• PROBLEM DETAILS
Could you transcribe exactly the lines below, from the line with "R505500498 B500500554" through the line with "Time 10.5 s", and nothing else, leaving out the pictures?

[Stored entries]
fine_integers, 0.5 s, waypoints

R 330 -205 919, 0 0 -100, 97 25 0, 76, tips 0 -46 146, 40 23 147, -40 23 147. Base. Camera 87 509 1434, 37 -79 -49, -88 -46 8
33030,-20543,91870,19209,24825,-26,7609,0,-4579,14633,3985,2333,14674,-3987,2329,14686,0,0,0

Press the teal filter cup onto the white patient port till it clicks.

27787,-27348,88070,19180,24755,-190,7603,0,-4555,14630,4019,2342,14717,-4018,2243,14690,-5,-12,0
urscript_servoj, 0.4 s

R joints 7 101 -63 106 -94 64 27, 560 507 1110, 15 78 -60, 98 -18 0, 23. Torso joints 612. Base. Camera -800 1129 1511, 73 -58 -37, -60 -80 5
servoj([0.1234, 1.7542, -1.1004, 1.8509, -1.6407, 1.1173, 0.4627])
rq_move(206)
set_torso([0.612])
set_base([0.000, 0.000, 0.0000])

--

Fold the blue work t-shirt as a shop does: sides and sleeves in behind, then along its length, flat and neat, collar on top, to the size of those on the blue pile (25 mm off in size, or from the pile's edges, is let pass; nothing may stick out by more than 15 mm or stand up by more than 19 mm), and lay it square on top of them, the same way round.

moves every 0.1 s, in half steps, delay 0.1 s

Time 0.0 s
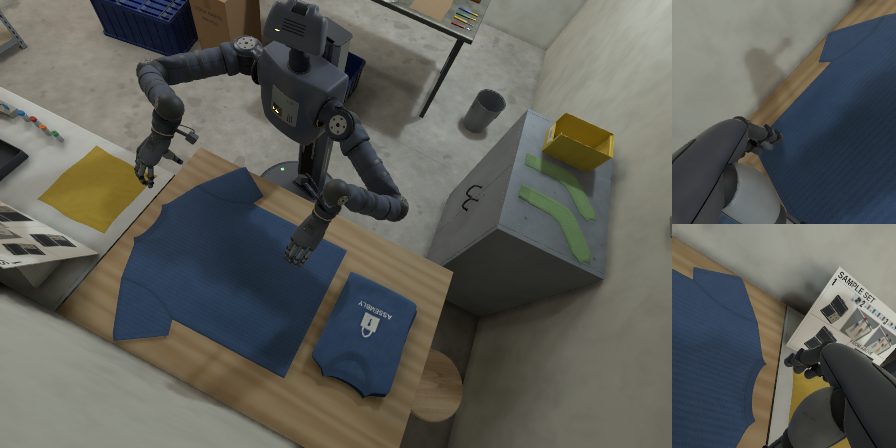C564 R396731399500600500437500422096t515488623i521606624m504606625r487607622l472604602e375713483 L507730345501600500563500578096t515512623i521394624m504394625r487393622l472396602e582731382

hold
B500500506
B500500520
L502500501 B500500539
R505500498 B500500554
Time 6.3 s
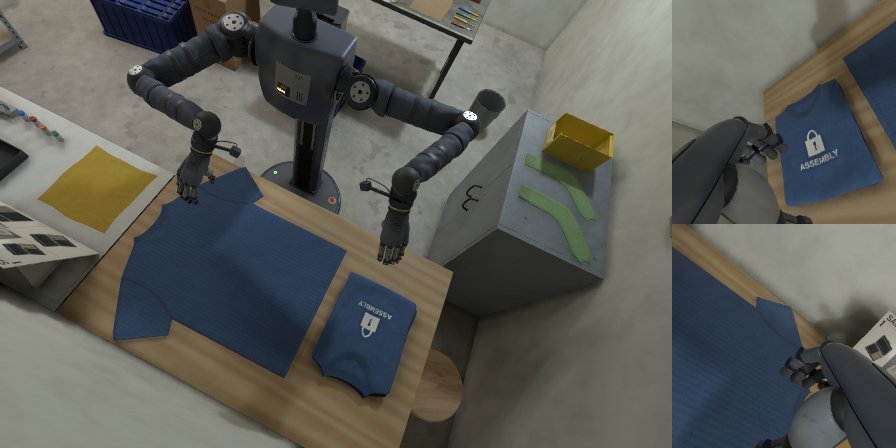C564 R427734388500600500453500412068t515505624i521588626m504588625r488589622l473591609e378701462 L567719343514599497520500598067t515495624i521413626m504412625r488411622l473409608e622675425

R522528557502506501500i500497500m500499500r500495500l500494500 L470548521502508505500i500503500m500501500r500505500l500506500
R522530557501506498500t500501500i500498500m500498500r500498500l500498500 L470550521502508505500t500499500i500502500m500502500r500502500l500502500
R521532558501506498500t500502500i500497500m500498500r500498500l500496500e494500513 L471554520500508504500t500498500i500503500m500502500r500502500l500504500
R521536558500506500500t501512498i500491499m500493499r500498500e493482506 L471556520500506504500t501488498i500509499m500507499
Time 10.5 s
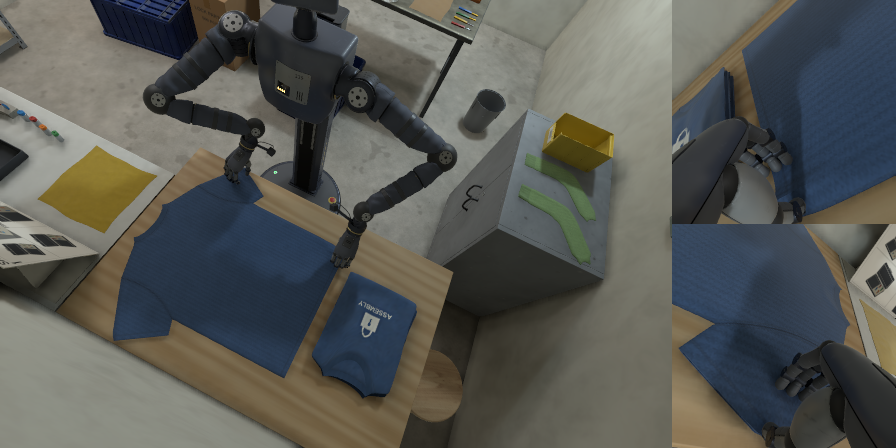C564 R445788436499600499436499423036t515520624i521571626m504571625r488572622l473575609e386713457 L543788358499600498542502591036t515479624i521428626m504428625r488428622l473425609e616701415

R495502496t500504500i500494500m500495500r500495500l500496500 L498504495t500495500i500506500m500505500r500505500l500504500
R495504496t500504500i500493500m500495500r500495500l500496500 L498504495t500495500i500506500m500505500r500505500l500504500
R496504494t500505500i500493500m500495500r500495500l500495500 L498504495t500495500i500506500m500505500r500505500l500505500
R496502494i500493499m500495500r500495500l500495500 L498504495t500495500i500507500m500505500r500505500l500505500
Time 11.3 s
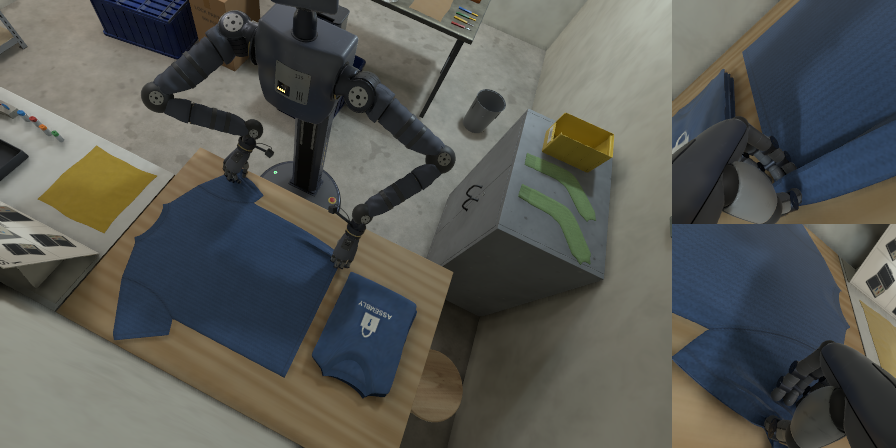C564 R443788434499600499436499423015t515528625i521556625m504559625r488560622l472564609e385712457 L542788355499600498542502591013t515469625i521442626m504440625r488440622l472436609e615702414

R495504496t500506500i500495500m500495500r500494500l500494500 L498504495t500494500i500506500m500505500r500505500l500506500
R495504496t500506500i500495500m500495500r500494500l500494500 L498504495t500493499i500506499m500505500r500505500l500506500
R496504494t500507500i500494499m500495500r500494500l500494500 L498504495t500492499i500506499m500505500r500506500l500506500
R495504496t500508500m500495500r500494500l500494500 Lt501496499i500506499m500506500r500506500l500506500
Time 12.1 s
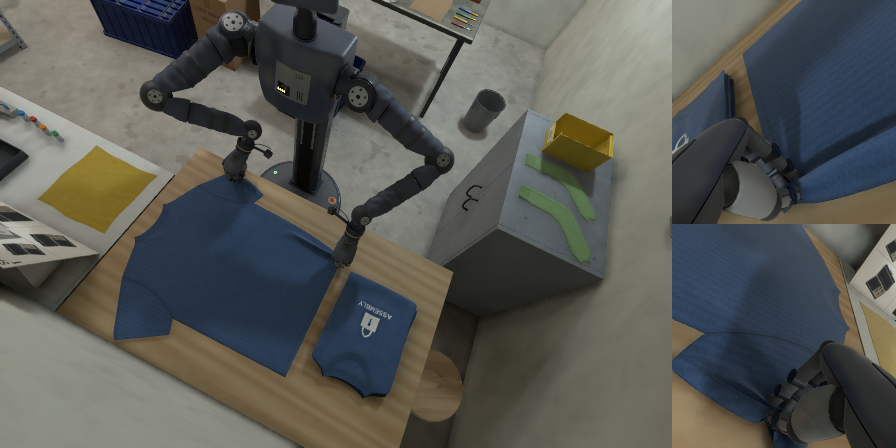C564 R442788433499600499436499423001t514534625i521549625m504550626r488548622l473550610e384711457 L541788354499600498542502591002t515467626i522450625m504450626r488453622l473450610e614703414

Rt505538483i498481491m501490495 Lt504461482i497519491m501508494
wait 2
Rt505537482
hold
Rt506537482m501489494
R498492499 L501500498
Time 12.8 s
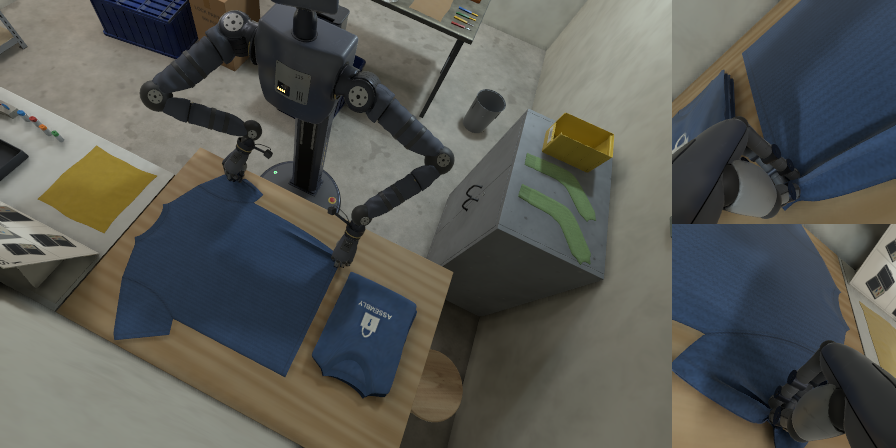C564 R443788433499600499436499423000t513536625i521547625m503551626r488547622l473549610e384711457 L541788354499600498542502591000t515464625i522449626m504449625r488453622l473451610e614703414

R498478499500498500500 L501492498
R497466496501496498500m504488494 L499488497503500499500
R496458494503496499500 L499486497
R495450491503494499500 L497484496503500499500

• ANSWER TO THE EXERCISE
R505500498 B500500554
Time 6.3 s
C564 R427734388500600500453500412068t515505624i521588626m504588625r488589622l473591609e378701462 L567719343514599497520500598067t515495624i521413626m504412625r488411622l473409608e622675425

R522528557502506501500i500497500m500499500r500495500l500494500 L470548521502508505500i500503500m500501500r500505500l500506500
R522530557501506498500t500501500i500498500m500498500r500498500l500498500 L470550521502508505500t500499500i500502500m500502500r500502500l500502500
R521532558501506498500t500502500i500497500m500498500r500498500l500496500e494500513 L471554520500508504500t500498500i500503500m500502500r500502500l500504500
R521536558500506500500t501512498i500491499m500493499r500498500e493482506 L471556520500506504500t501488498i500509499m500507499
Time 10.5 s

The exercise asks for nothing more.